Somewhere out in the vast forests of television development, you’ll find the corpses of the Charlie Kaufman pilots that never made it to series. The un-produced scripts from his pre-Being John Malkovich breakout, written among stints on cult favorites like Get A Life and The Dana Carvey Show. The post-Synecdoche, New York team-up with Catherine Keener that was set up during a fruitful time of development at HBO, but never came to be. The adaptation of a novel about a haunted IKEA-like store that he helped assemble, but was eventually passed to Josh Schwartz. And then there’s the closest we ever got to seeing what a TV show made by the guy who wrote Eternal Sunshine Of The Spotless Mind and Anomalisa might look like: How And Why, starring Keener, Michael Cera, and Sally Hawkins in the story of someone “who can explain how and why a nuclear reactor works but is clueless about life.” FX passed on that one in 2014.
Or at least that used to be the closest thing we ever got to a Charlie Kaufman TV show. Today, we have Living With Yourself, the new Netflix cloning comedy that throws the high concepts, themes, and novelty of the Kaufman filmography into a salad spinner to produce a weekend binge with the shelf-life of a potluck caprese. There’s a charismatic leading man pulling onscreen double duty (like Adaptation), science-fiction technology hiding behind a nondescript storefront (like Eternal Sunshine), and all the midlife, upper-middle-class-white alienation and ennui you can stomach (like… every Kaufman movie.) A lot of the jokes land, and the volume of Paul Rudd charm truly increases with the volume of onscreen Rudd, but it’s hard to shake the feeling that this is all just Netflix tiding its subscribers over until a genuine Kaufman—his take on I’m Thinking Of Ending Things—arrives in their feeds.
That’s not to say Living With Yourself can’t be enjoyed on its own merits. It’s an intriguing work of low-budget, minimal-flash sci-fi, impressively seamless in its Rudd-on-Rudd scenes. Its “guy in a rut winds up with exact genetic duplicate” premise raises interesting questions about work, romantic relationships, and gratitude. The “new and improved” copy of middle-aged, former branding whiz Miles (Rudd) presents a sophisticated analogy for the better versions of ourselves we project online and in social situations (eventually running headlong into a dating-app subplot), and a less-than-sophisticated parallel to the difficulty Miles and his wife, Kate (Aisling Bea), are having with conceiving a child. Its storytelling methods are enticing, too: A shifting POV that might create a mystery in one episode and solve it the next, rewinding and unwinding the timeline of Miles’ scientific mishap in order to replay crucial scenes from multiple angles.
But that’s a lot of window dressing gussying up an over-told tale: A dead-end job, a crumbling marriage, a protagonist learning that he has a pretty good life, all things considered. Miles is a real drip, and Living With Yourself, to its credit, realizes this. These eight episodes are less about getting him back to a place where he’s not shambling through work presentations and brushing off reminders from Kate, and more about reinforcing the fact that even the most ordinary existences have something to envy about them. That’s particularly true when the one doing the envying is a clone who was grown in a retro-futuristic “spa” and endowed with his predecessor’s memories.
The “other” Miles, then, really anchors Living With Yourself. “Your very existence is a crime,” he’s told early on, an anxious charge suddenly shooting through a show that previously earned a laugh with a cameo by one of the cloning facility’s other clients: uncannily invulnerable New England Patriots quarterback Tom Brady. He’s a man with someone else’s experiences in his head and no history of his own, and that gives Rudd some complicated notes to play within the clone’s otherwise easygoing vibe. There’s evident narrative strain to Living With Yourself’s later episodes, but that’s never the case when the clone is tapping into some of his darker impulses.

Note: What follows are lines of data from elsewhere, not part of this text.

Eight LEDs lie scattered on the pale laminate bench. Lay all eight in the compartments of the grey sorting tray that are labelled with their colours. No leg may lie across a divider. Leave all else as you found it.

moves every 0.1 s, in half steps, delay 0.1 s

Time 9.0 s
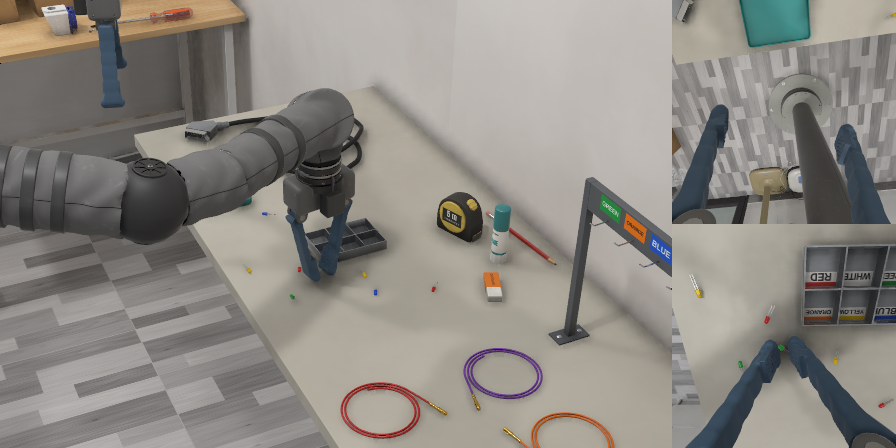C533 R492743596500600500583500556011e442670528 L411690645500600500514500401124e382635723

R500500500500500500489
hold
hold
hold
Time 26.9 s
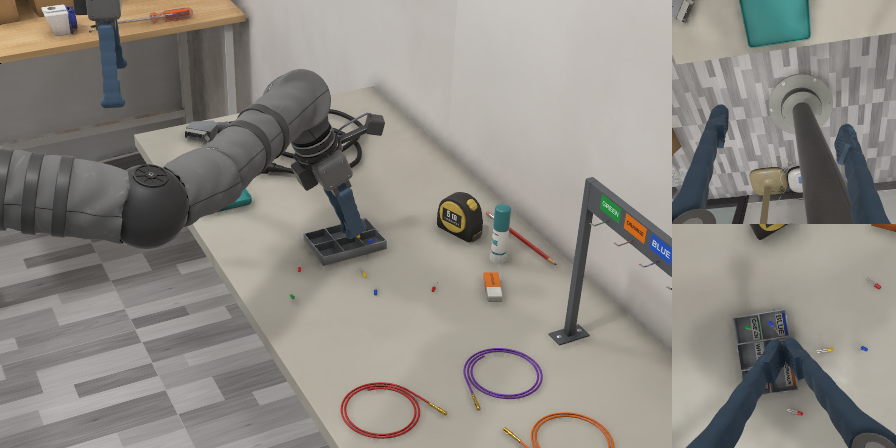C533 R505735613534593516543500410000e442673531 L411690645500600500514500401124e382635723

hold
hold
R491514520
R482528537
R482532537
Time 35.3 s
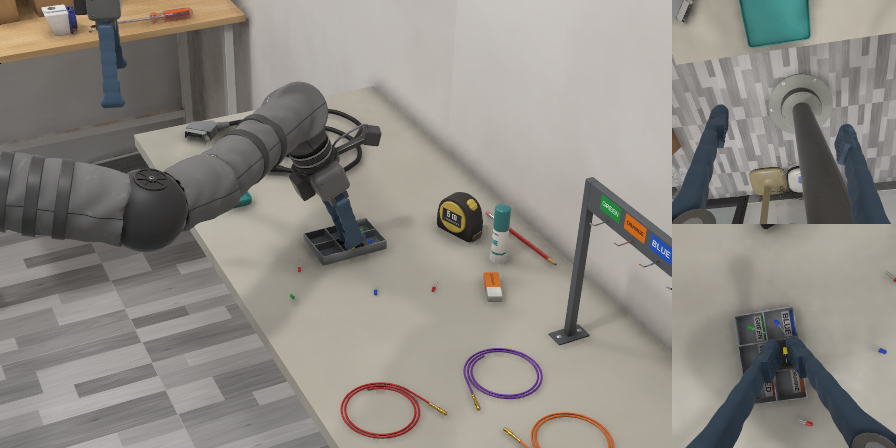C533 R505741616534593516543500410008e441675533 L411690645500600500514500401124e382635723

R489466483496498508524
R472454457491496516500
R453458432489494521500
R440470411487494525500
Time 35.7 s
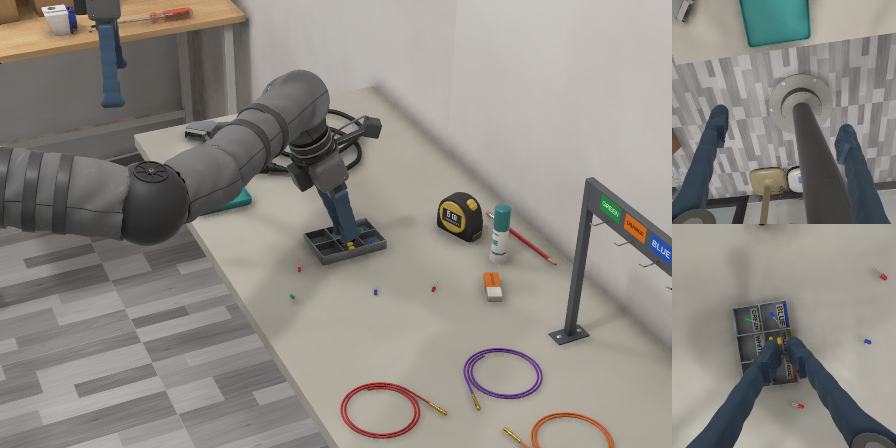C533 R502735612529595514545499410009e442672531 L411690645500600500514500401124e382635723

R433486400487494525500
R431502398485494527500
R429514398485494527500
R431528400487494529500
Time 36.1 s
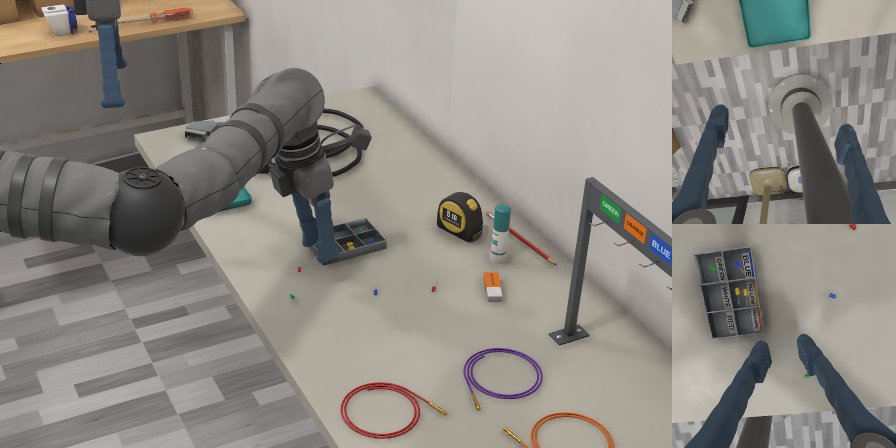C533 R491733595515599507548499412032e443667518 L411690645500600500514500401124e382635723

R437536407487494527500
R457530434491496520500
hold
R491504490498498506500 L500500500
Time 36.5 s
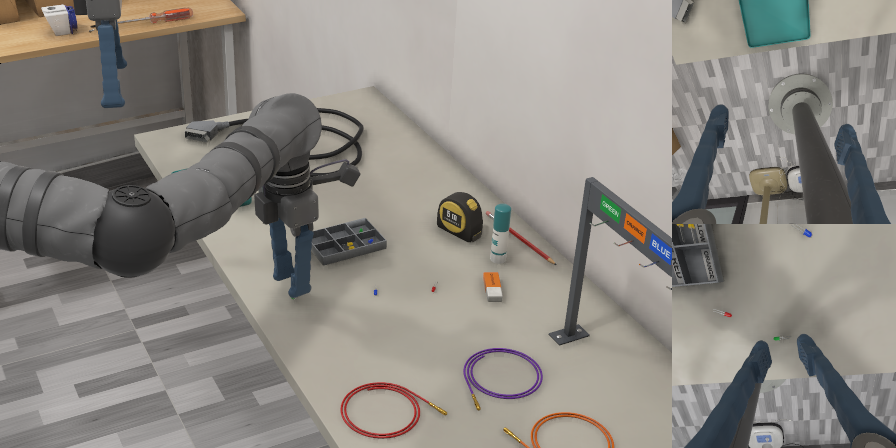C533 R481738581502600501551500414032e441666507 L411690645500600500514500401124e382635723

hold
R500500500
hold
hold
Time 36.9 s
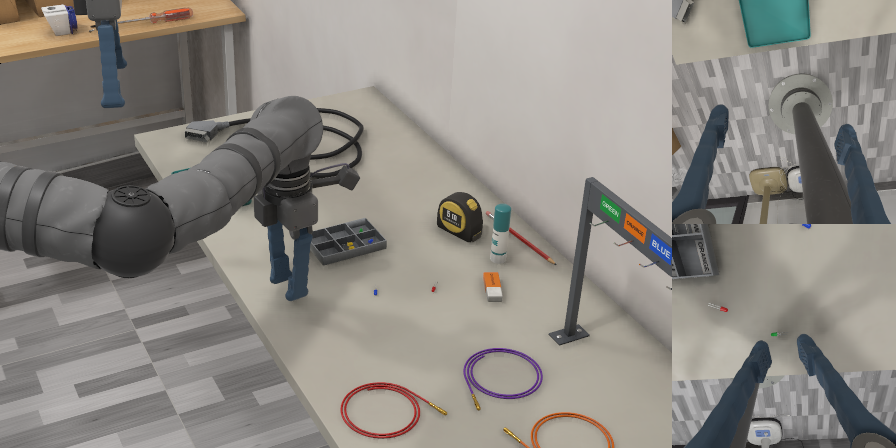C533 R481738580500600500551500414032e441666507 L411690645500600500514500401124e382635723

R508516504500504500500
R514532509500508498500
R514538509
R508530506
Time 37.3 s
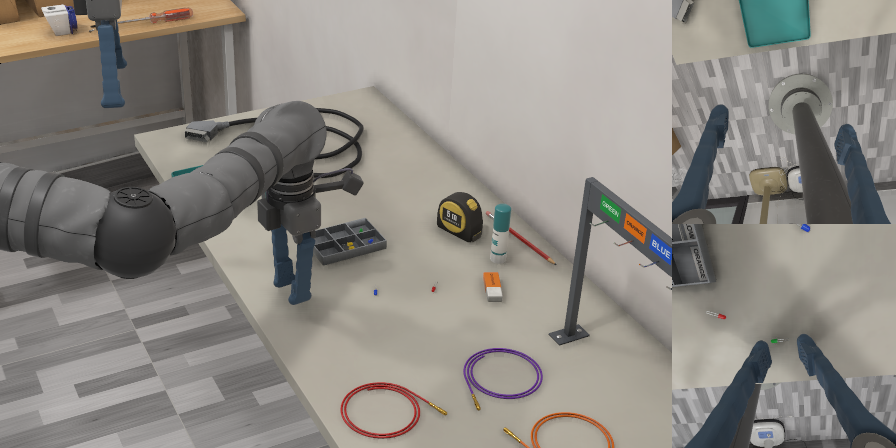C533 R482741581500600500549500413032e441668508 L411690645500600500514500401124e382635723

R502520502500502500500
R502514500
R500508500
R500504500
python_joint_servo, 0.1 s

The concepts are sound; it’s the execution that’s lacking. Little Miss Sunshine directors Jonathan Dayton and Valerie Faris establish a relatively mundane visual palette, perhaps limited by the requirements of stitching Rudd’s separate takes together in post-production. Despite a standalone episode and a properly conflicted performance by Bea, Kate still winds up primarily a reflection of Miles Prime’s failings. There’s almost no reason for Alia Shawkat and Jon Glaser to show up as Miles’ sister and her partner, respectively, other than to be Alia Shawkat and Jon Glaser. But hey: There are multiple chances for Rudd to remind you what a funny dancer he is.
And there’s that nagging sense that whatever the show tries, somebody else has already done it better. This isn’t a case of Joker battering its audiences over the head with specific Scorsese homages; Living With Yourself lives in the uncanny valley of recommended-if-you-like. The unfortunate irony of this show about copying people is that it itself feels like an inferior knockoff, a genial lark that can’t help but fall short of the soul, wit, and creative ingenuity of the thing it’s unconsciously echoing. You’ll never get to see all those Charlie Kaufman TV shows. But will you even remember watching Living With Yourself?